The apostle Paul was a highly motivated individual. Even before coming to Christ, he lived a life of full dedication to God’s service, as he (mis)understood it. Although he once opposed and persecuted Christ and Christians, he describes himself to a mob of Jewish people in Jerusalem (that shortly before had attempted to kill him) by saying in Acts 22:3, “I am indeed a Jew, born in Tarsus of Cilicia, and brought up in this city at the feet of Gamaliel, taught according to the strictness of our fathers’ law, and was zealous toward God as you all are today.” He goes on to testify in verse 4 that before coming to Christ, “I persecuted this Way, binding and delivering into prisons both men and women.” Paul was never half-hearted in his service to God, even when misguided. Later, after believing and obeying Christ’s gospel (Acts 22:16), Paul (in prison at the time for preaching Christ – Philippians 1:12-18) wrote to Christians at Philippi, “But what things were gain to me, these I have counted loss for Christ. Yet indeed I also count all things loss for the excellence of Christ Jesus my Lord, for whom I have suffered the loss of all things, and count them as rubbish that I may gain Christ” (3:7-8). After being commissioned by Christ to preach the gospel, Paul testified to King Agrippa in Acts 26:22-23, “Therefore, having obtained help from God, to this day I stand, witnessing to small and great, saying no other things than those which Moses and the prophets said would come — that the Christ would suffer, that He would be the first to rise from the dead, and would proclaim light to the Jewish people and to the Gentiles.” And so it was — when it came to preaching Christ and talking to people about Jesus, the apostle Paul didn’t have an “off” button! According to strong church tradition, those who opposed the gospel finally shut his mouth when they cut his head off outside Rome sometime around
68 A. D.

What motivated Paul to tell the story of Jesus? What moved him and sustained him even though doing so often cost him comfort and caused him pain and even prison? Why wouldn’t he stay mum or be a “silent saint” like so many who sit on church pews today? Why was he so bent on preaching Christ? In 2 Corinthians 5:14-15 he writes about the force that compelled him to live for and tell about Jesus: “For the love of Christ compels us, because we judge thus: that if One died for all, then all died; and He      died for all, that those who live should live no longer for themselves, but for Him who died for them and rose again.” Paul was so gripped by the love Christ had for him that he couldn’t help loving Christ and talking about Him! What do you love to talk about most? Grandchildren? Football or other sports? Politics? Fishing and hunting? Clothes? Computers? Christians ought to talk about Christ! No power on earth can open our mouths for Christ like being gripped by His love. Are you gripped by Jesus’ love for       you? Do you love Him? How long has it been since you talked about Him to someone else? Just asking. 
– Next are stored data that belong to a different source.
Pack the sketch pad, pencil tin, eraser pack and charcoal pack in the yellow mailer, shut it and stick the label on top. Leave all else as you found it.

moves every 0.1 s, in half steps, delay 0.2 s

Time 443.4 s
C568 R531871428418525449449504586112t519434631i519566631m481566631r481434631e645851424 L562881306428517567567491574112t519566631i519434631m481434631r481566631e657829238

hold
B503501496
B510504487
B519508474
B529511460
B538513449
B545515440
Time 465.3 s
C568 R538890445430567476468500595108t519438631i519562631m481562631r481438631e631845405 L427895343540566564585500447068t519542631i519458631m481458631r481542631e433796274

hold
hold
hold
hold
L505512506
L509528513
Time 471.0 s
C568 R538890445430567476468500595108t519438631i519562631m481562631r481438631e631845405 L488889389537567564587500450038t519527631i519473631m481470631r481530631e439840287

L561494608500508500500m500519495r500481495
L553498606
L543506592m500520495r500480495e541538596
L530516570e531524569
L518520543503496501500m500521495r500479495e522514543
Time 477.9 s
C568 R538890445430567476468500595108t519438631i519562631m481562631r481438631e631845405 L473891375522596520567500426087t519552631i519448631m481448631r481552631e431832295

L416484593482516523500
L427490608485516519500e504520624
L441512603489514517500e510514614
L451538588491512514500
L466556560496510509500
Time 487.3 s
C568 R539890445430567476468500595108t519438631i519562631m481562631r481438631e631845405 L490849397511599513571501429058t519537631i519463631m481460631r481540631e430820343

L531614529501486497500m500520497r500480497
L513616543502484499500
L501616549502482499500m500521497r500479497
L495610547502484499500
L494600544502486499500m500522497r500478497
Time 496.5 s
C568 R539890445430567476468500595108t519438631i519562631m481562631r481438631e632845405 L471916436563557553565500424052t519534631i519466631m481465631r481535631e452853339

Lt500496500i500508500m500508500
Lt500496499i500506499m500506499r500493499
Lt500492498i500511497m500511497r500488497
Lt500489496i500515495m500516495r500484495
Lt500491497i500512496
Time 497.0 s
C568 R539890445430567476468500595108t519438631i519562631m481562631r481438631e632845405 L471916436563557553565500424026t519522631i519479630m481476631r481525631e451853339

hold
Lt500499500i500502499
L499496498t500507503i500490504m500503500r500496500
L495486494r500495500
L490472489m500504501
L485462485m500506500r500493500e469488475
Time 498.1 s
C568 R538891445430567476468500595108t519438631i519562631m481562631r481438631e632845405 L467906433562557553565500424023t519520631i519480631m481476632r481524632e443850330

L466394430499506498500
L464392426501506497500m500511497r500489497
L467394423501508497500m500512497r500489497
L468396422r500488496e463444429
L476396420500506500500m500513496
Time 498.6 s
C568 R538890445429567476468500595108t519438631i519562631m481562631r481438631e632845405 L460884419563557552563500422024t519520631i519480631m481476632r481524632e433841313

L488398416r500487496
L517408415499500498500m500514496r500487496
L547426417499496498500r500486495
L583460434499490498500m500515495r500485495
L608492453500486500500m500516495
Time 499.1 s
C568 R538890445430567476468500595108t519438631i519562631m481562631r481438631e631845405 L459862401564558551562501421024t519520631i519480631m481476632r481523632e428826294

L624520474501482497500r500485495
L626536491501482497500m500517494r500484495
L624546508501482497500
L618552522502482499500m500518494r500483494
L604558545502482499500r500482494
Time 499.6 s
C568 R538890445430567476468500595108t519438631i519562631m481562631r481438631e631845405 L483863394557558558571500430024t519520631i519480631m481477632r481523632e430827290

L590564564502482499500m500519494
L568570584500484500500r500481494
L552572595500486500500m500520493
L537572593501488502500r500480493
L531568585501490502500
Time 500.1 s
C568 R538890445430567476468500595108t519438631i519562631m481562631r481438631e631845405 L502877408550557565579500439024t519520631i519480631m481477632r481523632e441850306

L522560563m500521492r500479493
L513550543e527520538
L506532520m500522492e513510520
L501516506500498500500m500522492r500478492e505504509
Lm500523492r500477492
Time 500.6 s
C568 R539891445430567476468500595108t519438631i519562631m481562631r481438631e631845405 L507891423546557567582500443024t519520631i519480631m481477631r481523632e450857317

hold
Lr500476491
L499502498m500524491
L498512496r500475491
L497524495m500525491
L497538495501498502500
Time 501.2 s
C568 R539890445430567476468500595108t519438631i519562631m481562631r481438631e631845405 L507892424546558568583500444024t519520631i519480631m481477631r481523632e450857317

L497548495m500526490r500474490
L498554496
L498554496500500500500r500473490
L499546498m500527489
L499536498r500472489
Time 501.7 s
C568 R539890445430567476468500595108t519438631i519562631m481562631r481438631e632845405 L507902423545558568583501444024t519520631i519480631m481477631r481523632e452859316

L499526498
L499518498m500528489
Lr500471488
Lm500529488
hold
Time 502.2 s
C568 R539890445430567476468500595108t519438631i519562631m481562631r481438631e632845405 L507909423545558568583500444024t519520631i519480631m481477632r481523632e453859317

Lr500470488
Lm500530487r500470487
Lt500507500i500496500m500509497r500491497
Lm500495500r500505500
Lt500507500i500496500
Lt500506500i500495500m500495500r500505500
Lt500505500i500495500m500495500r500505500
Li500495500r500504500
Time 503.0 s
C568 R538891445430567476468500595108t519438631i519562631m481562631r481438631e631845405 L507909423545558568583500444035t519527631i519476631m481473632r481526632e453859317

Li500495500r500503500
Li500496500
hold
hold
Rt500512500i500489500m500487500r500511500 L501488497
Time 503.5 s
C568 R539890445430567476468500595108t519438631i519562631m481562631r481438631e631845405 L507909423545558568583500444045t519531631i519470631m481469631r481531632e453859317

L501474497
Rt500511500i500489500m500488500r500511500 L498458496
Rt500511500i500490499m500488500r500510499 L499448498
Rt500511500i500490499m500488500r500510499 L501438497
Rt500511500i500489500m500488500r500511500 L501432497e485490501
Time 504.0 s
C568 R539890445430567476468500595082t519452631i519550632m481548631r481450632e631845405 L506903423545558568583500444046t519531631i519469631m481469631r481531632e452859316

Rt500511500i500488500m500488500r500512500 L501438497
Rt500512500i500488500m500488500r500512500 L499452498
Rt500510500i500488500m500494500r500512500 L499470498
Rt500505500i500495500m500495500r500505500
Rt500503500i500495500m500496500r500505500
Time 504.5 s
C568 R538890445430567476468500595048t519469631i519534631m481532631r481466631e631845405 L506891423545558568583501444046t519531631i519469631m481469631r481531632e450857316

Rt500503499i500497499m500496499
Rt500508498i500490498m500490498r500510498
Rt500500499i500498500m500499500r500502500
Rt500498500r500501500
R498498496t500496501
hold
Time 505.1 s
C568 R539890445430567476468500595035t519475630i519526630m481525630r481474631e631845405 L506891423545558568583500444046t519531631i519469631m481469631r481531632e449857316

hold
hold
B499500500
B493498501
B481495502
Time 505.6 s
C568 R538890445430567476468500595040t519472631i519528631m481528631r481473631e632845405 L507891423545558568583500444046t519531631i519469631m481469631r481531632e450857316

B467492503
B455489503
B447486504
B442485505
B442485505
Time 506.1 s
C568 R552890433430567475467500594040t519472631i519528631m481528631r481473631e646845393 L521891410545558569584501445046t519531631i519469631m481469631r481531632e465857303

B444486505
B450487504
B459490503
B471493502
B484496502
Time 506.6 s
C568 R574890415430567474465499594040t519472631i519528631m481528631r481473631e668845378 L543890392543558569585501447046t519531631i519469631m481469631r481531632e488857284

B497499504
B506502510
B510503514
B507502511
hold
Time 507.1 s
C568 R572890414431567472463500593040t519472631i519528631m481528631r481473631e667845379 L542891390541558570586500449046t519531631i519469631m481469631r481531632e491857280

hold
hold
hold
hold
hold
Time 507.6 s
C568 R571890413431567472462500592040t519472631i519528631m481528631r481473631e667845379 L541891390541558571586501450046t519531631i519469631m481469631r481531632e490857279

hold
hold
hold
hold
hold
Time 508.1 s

  Dan Gulley, Smithville TN 

Friday, December 9, 2022

No Stranger To Our Pain!

A little story reminds us pain is a perennial human problem. A man went to a fortune teller. She looked into her fortune-ball and told him you will have lots of pain in your life for the next 8 years.” The man asked hopefully, “Then what?” She said, “Then you’ll get used to it.” Sooner or later pain comes to every life – but we never get used to it. Country artist Keith Whitley captured the painful truth about pain in his 1989 song, “I’m No Stranger To the Rain.” The song describes various kinds of suffering and the foggy, hopeless feeling chronic pain can cause. Whitley, a brilliant young country artist, was telling the truth about himself in that song. He struggled with alcoholism from a young age and died of alcoholic poisoning in May 1989, at 33 years old.                                 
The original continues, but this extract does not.